A few years ago, I started a painting about vampire bats. The end product looked like a psychedelic cartoon of pink gremlins in an apocalyptic candyland. I very quickly despised everything about it and rolled it up to be banished under the couch, a gift to the dust, never to be seen again.
Some days, my work flows through me like casual conversation. I make the right decisions without distinctly deciding anything at all. Then, there are the days, like with my vampire bats, when I look at my painting and see a complete stranger; where an intricately laid thin line turns into a lightning strike fracturing my piece in two, or a beautifully textured wash, that took hours, dissolves into a flat aimless smear.

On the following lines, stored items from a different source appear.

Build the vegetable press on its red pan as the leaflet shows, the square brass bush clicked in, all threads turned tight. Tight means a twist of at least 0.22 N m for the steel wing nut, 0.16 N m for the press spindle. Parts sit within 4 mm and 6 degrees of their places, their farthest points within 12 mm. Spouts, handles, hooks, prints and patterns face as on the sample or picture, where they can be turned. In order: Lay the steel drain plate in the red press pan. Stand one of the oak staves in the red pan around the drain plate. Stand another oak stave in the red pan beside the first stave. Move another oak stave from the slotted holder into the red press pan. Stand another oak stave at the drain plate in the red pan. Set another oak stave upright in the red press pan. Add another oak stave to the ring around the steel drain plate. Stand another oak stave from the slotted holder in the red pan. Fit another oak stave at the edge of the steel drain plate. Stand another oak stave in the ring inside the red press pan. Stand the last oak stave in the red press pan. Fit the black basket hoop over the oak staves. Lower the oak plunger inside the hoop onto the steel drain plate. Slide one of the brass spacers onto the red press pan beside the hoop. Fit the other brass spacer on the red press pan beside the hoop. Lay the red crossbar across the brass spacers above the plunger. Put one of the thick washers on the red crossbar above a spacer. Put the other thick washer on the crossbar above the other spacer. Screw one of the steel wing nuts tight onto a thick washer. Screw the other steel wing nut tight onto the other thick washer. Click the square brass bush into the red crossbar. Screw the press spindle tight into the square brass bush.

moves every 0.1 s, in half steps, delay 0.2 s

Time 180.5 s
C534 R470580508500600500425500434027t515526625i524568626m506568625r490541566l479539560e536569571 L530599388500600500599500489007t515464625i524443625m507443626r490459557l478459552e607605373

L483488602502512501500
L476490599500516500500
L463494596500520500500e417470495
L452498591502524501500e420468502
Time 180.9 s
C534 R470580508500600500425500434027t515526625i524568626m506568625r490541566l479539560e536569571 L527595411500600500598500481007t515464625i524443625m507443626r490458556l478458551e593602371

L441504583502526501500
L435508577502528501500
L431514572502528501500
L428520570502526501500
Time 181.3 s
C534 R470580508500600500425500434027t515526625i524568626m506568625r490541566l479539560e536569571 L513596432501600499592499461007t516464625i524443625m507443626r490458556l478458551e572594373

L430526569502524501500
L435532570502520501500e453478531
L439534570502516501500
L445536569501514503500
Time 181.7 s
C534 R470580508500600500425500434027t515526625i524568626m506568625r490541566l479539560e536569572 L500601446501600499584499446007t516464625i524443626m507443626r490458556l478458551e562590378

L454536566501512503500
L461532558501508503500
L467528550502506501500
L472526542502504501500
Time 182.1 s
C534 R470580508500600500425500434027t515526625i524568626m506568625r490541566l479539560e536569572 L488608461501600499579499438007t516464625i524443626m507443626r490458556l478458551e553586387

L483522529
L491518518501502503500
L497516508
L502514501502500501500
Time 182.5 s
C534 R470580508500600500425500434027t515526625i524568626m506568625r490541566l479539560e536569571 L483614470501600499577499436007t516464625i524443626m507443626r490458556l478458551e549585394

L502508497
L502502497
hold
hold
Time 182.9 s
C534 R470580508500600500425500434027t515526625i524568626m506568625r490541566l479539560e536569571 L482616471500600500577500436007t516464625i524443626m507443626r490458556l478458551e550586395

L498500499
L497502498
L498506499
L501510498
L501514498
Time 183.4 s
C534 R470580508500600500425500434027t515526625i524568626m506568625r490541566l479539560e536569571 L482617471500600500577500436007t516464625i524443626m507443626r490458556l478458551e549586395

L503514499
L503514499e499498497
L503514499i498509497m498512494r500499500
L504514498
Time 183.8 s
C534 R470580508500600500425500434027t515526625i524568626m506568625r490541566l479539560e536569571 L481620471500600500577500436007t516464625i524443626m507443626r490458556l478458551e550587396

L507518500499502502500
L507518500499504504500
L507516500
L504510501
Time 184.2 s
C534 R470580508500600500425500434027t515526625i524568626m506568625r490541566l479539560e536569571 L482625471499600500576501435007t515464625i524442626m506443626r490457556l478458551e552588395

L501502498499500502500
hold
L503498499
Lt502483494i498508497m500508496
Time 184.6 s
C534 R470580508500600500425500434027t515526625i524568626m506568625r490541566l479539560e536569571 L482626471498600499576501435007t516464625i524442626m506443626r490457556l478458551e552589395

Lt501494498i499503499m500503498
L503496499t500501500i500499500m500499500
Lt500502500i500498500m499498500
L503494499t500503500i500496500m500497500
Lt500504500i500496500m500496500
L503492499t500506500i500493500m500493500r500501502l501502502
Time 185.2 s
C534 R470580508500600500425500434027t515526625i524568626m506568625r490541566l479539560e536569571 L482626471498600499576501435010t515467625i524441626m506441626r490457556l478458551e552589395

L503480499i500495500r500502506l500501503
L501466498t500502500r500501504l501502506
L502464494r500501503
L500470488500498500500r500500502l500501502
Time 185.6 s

Or worse, when the meaning of my piece that seemed so thought-out does not come through at all, leaving a boring, random animal painting: vampire bats.
Wasted time, unaccomplished, distracted, unable, delusional, untalented, subpar — the negativity born from perceived “mistakes” can crumble the delicate momentum of the creative process.
When I come to these moments of frustration over my creative mistakes and I am reminded of Pandas — the bamboo-eating, cow-spotted, fat, fluffy, notoriously cute six-fingered bears. Yes, four fingers and two thumbs (one opposable like ours and one stagnant like other bears) for a total of six fingers. This funny little Panda fact baffled scientists for a long time, until a comprehensive study on Panda anatomy was done only to find out that one of the thumbs was not a thumb at all, but an extension of the wrist bone that had grown to be so big and muscular that it acted and moved like an opposable thumb.
Our own sacred opposable thumb that we hold at such high esteem as a distinctive trait in our dominance, was recreated by a Panda’s wrist bone so it can eat bamboo faster. Why did the Panda not evolve to make the already existing thumb, opposable? Why not evolve another thumb bone altogether? While it may go against all logic, the wrist-thumb works. And in times when I look at my work and the self critic in me gets up in arms, I have to remember the many paths to finding a viable solution.
Its not “the best”, “the worst”, “right” or “wrong”; its a non-stop, improvised process that flows slowly with time, stretching, struggling, and twisting down a jury-rigged path.
You may see a mutation, but give it time, and it could lead to best thing you’ve ever created.
My anger over the vampire bat painting is over. Yes, it is still rolled up, but in my studio now and I occasionally take it out and look at it with admiration. I think about it without a grimace on my face, considering each awkward brushstroke as a step that bridges my past work to my current and future work. We’ll all experience deviations, mess-ups, break-ups, regrettable words, and embarrassing paintings. These bumps in our lives can be disgraced as unwanted mutations, unorthodox and shameful, or be highlighted and accepted as a new change, a chance to evolve and create something greater.